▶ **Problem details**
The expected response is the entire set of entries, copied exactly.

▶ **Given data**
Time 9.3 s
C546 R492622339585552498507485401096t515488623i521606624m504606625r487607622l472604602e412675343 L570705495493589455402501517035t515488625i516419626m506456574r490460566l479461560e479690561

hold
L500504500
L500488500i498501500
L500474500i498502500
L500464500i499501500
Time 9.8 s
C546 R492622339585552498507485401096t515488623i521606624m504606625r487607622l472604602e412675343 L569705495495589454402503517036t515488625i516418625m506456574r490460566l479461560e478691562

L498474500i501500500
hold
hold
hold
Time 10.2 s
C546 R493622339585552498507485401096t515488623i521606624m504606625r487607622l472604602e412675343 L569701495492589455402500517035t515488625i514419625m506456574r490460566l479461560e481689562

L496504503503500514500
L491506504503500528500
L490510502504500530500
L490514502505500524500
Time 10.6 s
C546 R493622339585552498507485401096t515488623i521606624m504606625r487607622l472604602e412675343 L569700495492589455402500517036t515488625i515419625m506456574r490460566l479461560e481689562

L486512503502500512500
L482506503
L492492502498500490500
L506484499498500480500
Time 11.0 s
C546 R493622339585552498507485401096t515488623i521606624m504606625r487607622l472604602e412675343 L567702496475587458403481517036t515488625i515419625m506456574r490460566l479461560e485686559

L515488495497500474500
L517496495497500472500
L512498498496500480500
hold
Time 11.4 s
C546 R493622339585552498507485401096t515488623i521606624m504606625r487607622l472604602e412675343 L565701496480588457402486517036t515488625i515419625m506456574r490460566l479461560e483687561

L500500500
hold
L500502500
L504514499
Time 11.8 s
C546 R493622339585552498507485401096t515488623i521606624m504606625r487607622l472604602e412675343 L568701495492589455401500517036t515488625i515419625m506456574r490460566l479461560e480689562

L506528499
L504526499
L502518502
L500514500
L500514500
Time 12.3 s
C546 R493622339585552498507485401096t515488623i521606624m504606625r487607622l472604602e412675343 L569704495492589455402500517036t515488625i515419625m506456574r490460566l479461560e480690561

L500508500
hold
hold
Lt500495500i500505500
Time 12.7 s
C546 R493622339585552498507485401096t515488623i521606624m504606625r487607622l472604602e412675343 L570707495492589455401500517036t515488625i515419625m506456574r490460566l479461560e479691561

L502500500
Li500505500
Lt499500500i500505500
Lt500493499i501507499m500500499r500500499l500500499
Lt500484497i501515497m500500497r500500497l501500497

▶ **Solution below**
Time 9.3 s
C546 R492622339585552498507485401096t515488623i521606624m504606625r487607622l472604602e412675343 L570705495493589455402501517035t515488625i516419626m506456574r490460566l479461560e479690561

hold
L500504500
L500488500i498501500
L500474500i498502500
L500464500i499501500
Time 9.8 s
C546 R492622339585552498507485401096t515488623i521606624m504606625r487607622l472604602e412675343 L569705495495589454402503517036t515488625i516418625m506456574r490460566l479461560e478691562

L498474500i501500500
hold
hold
hold
Time 10.2 s
C546 R493622339585552498507485401096t515488623i521606624m504606625r487607622l472604602e412675343 L569701495492589455402500517035t515488625i514419625m506456574r490460566l479461560e481689562

L496504503503500514500
L491506504503500528500
L490510502504500530500
L490514502505500524500
Time 10.6 s
C546 R493622339585552498507485401096t515488623i521606624m504606625r487607622l472604602e412675343 L569700495492589455402500517036t515488625i515419625m506456574r490460566l479461560e481689562

L486512503502500512500
L482506503
L492492502498500490500
L506484499498500480500
Time 11.0 s
C546 R493622339585552498507485401096t515488623i521606624m504606625r487607622l472604602e412675343 L567702496475587458403481517036t515488625i515419625m506456574r490460566l479461560e485686559

L515488495497500474500
L517496495497500472500
L512498498496500480500
hold
Time 11.4 s
C546 R493622339585552498507485401096t515488623i521606624m504606625r487607622l472604602e412675343 L565701496480588457402486517036t515488625i515419625m506456574r490460566l479461560e483687561

L500500500
hold
L500502500
L504514499
Time 11.8 s
C546 R493622339585552498507485401096t515488623i521606624m504606625r487607622l472604602e412675343 L568701495492589455401500517036t515488625i515419625m506456574r490460566l479461560e480689562

L506528499
L504526499
L502518502
L500514500
L500514500
Time 12.3 s
C546 R493622339585552498507485401096t515488623i521606624m504606625r487607622l472604602e412675343 L569704495492589455402500517036t515488625i515419625m506456574r490460566l479461560e480690561

L500508500
hold
hold
Lt500495500i500505500
Time 12.7 s
C546 R493622339585552498507485401096t515488623i521606624m504606625r487607622l472604602e412675343 L570707495492589455401500517036t515488625i515419625m506456574r490460566l479461560e479691561

L502500500
Li500505500
Lt499500500i500505500
Lt500493499i501507499m500500499r500500499l500500499
Lt500484497i501515497m500500497r500500497l501500497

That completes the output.